Nothing wrong with book festival for black people, says event founder
The festival, held in Soweto last year, drew flak from people who believed that excluding white people from the event was counter-productive because they had the financial muscle to ensure its survival.
However, the founder and director of the festival, Mngqolozana, said opening it up to “others” would further entrench “whiteness” at literary events.
“This issue of this so-called exclusion of white people is exactly what whiteness does. It centralises itself; that’s the success of colonisation... whiteness will always be the centre,” he said. “Each time it (the festival) gets bigger and better.... We’re talking about the so-called exclusion of white people and not the good things we’re doing.”
Mngqolozana then pointed out that people with different skin colours were welcome to make contributions to the “platform for black writers and readers - where they can for once, as a literary community, experience the fullness of their humanity without feeling that they are in the margin, or they have to be careful about who they are in that space”.
He said white people he had known for over 10 years “were the first people to donate (to the festival), and continue to do so. They never asked to attend the festival because they understood the nature of allyship,” he said, adding that allyship needed to be understood in a certain context.
Mngqolozana’s festival, now entering its fourth year, receives funding from the Department of Arts and Culture, the City of Johannesburg, Gauteng’s department of sports, arts, culture and recreation, and support from organisations such as the Miles Morland Foundation and the National Institute for Humanities and Social Sciences.
Thabiso Mahlape, head of BlackBird Books (a subsidiary of Jacana Media) said: “I’ve heard people tell others not to work with me because I’m ‘cushioned by whiteness’. What else would cushion me? What I found fascinating was how much funding South African film productions get. And we don’t have that. We don’t have the government trying to subsidise anyone in the literary space.”
She said that the “literary space” was one of the most liberal cultural arenas but, for financial reasons, was dominated by white people. “We publish books for black people and we don’t even hit the kind of sales that we should be hitting. This is also because of socio-economic reasons (and) you can’t divorce them from the history of the country.”
Mahlape pointed out the challenges created by a lack of government support. “If the government right now, which is black, doesn’t seem to care, what am I supposed to do? For a conversation like this to be existing, is quite insulting. Where else do you expect us to get the money?
“The government ought to be our biggest customer, in terms of libraries and more.”
Fourie Botha, the head of Umuzi (part of Penguin Random House) highlighted that the challenges faced by publishing businesses were mostly created by economic factors.
“You need a huge amount of working capital to run a publishing business because it takes a very long time to produce a product that sells slowly and at a relatively cheap price, so it takes many months before you get a return on your investment.”
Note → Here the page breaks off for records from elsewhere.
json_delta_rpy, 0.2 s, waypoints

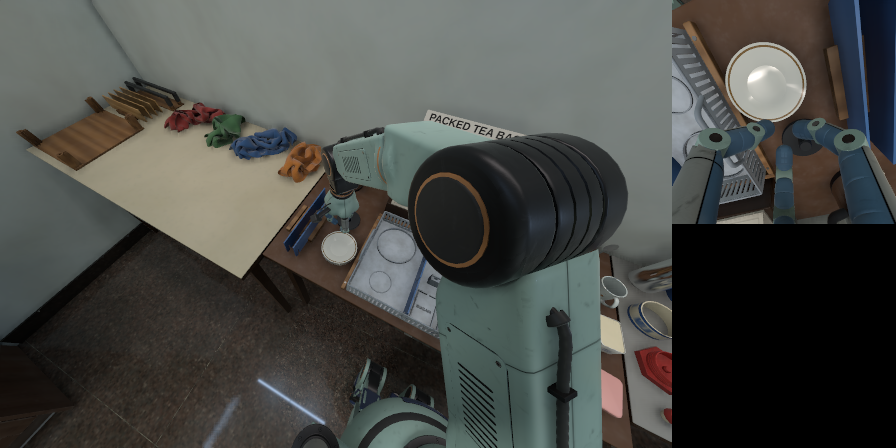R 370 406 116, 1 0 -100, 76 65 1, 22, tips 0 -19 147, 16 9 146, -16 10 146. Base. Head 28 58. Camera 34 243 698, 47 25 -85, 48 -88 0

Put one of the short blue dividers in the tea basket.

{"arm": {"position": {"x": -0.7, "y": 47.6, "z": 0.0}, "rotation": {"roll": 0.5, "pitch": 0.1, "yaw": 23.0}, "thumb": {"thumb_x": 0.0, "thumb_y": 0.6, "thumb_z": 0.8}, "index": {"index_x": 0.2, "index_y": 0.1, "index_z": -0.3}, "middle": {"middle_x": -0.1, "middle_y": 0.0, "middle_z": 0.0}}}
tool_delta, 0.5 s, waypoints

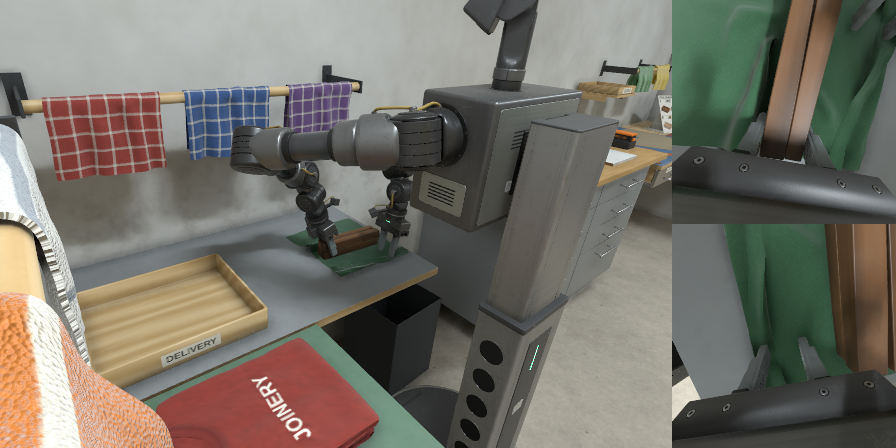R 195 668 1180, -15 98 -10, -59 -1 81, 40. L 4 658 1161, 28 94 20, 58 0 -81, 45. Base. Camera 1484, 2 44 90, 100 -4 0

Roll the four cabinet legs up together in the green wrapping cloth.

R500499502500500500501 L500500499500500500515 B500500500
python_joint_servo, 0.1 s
Botha added: “Finding and developing under-represented voices is important and a ‘new voice’ has always excited a publisher. I’m not completely sure that specific imprints for specific persons will be all that helpful, apart from helping publishers to focus their lists and their efforts.”
On why the country did not have a greater number of black-owned publishing houses, the head of Kwela Books (subsidiary of NB Publishers), Carolyn Meads said the history of oppression had created inequality across the board, including, but not limited to, the publishing sector.
“Currently, the publishing sector faces many challenges and you don’t really see many new publishing houses springing up, whether white- or black-owned. What has played a role, as far as I can see, is a combination of there not being black-owned publishing houses in the past due to political reasons, and few new ones emerging now due to economic reasons.”